【企情-1】従業員ストックオプション制度(その1)~基本編

ストックオプションとは

ストックオプションの仕組み

  • ストックオプションとは、ある株式について、ある一定の価格“行使価格”or“ストライクプライス”と呼びます)で、買うことのできる権利“コールオプション”と呼びます)や売ることのできる権利“プットオプション”と呼びます)を指します。
  • ストックオプション取引とは、上述のオプションを、市場価格或いは合理的に計算された価格“オプション価格”と呼びます)で買ったり(“オプションの買い”)、売ったり(“オプションの売り”)することを指します。

  • オプションの権利行使とは、オプションの買手(コールオプションor プットオプションの買手)が、権利を行使して、当該株式を行使価格で買う、または、売ることです。
    オプションの買手は、市場等の状況次第では権利を行使しないことも可能です。

オプションの売手と買手

 

 

従業員ストックオプション制度

従業員ストックオプションとは

会社従業員に対して、自社株のコールオプション売却あるいは無償で供与するする(従業員購入あるいは無料で受領する)制度です。すなわち、従業員は、自身が所属する会社の株式を購入する権利を有償あるいは無償で買うことを意味します。
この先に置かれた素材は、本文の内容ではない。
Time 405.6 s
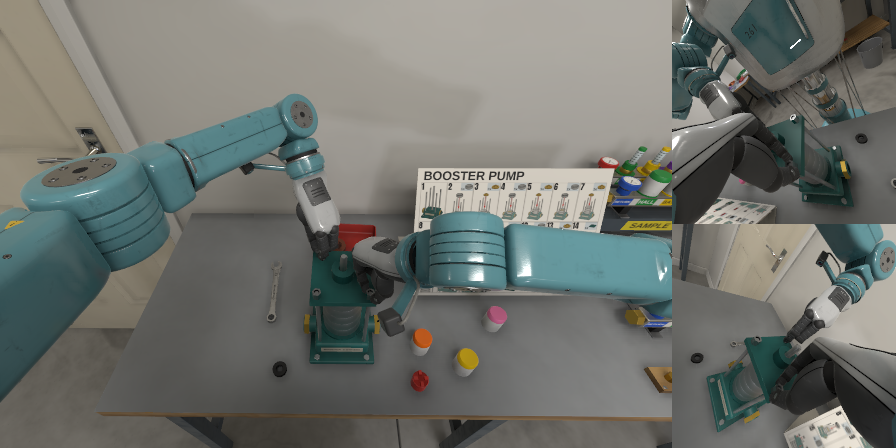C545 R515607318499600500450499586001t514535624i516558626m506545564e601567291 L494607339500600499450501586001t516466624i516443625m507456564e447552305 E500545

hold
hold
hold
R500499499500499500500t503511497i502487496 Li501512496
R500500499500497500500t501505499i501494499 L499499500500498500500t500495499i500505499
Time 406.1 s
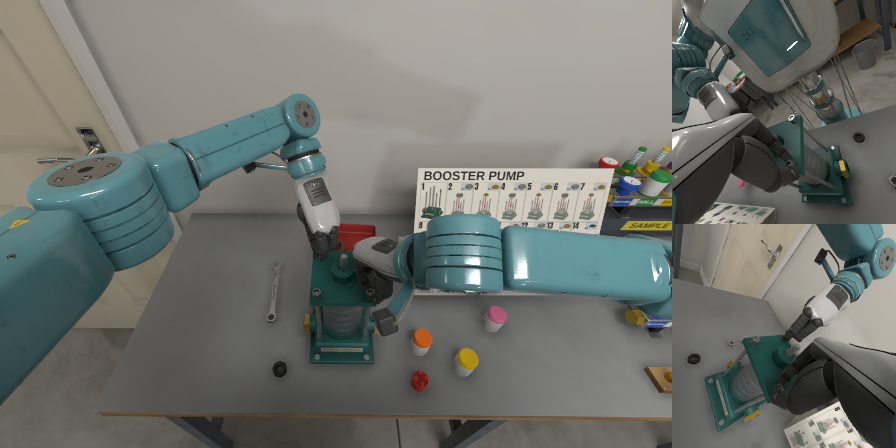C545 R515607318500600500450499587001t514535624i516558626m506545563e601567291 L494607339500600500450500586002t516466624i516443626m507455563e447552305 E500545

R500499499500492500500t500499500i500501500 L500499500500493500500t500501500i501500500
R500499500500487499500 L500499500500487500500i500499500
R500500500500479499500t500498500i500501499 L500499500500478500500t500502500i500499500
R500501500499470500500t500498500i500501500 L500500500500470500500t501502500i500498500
従業員ストックオプションは、米国で1970年代以降、有能な従業員の確保のために利用されはじめました。
日本でも1990年代に一部外資系企業の日本法人で活用されはじめ、1997年の商法改正によって日本企業でも全面解禁されました。
また、2022年に施行された持ち株会社制度の導入により、持ち株会社がグループ企業の株式を保有し、それを従業員に対してストックオプションとして提供することが可能となりました。

従業員ストックオプション導入の目的

従業員のモチベーション向上

従業員が企業の成長や成功に直接的に関与する機会を提供します。
将来株式を購入することで利益を得る可能性があるため、従業員は企業の目標達成や業績向上に対して強いモチベーションを持つことが期待されます。

従業員の忠誠心の醸成

従業員が長期的な視野で企業に関わることを促します。ストックオプションを保有することで、従業員は企業の株主としての意識を持つことができ、組織の目標達成に向けた忠誠心や責任感を高める効果があります。

優秀な人材の確保と留任

競争の激しい人材市場で優秀な人材を引き付けるためのツールとなります。
将来株式を購入する権利が与えられることで、報酬パッケージの一部として魅力的な要素となります。
また、ストックオプションの保有が将来の報酬や資産形成の機会となるため、従業員の留任を促進する効果もあります。

企業の資本構造やキャッシュフローの効率化

従業員ストックオプションは、企業の資本構造やキャッシュフローの効率化に寄与することがあります。
ストックオプションを報酬として提供することで、従業員に現金報酬を支払う必要がなくなり、企業のキャッシュフローを節約することができます。

従業員ストックオプション導入に関する最近の潮流

スタートアップ企業での導入促進

スタートアップ企業がストックオプション制度を導入するケースが増えています。
ストックオプションは、従業員のモチベーション向上や優秀な人材の確保に効果的であり、成長段階のスタートアップ企業にとって魅力的な報酬制度となっています。

多様な従業員層への拡大

以前は、主に役員や幹部層に対してストックオプションが提供されるケースが多かったですが、最近では一般従業員や新入社員など、より広い範囲の従業員層への提供が進んでいます。
これにより、従業員全体のモチベーション向上や企業に対する忠誠心の醸成が図られることが期待されています。

持ち株会社制度の影響

2022年に施行された持株会社制度の導入により、企業グループ内でのストックオプションの活用が促進されています。
持株会社制度では、持ち株会社がグループ企業の株式を保有し、それを従業員に対してストックオプションとして提供することが可能となりました。

規制の強化

近年、ストックオプション制度に関する規制の強化が行われています。
例えば、公正取引委員会によるストックオプションの競争法上の規制や、会計基準の改定による報酬計上の厳格化などがあります。
これにより、企業はより透明性の高い報酬制度の運用や適切なガバナンスの確保に注力する必要があります。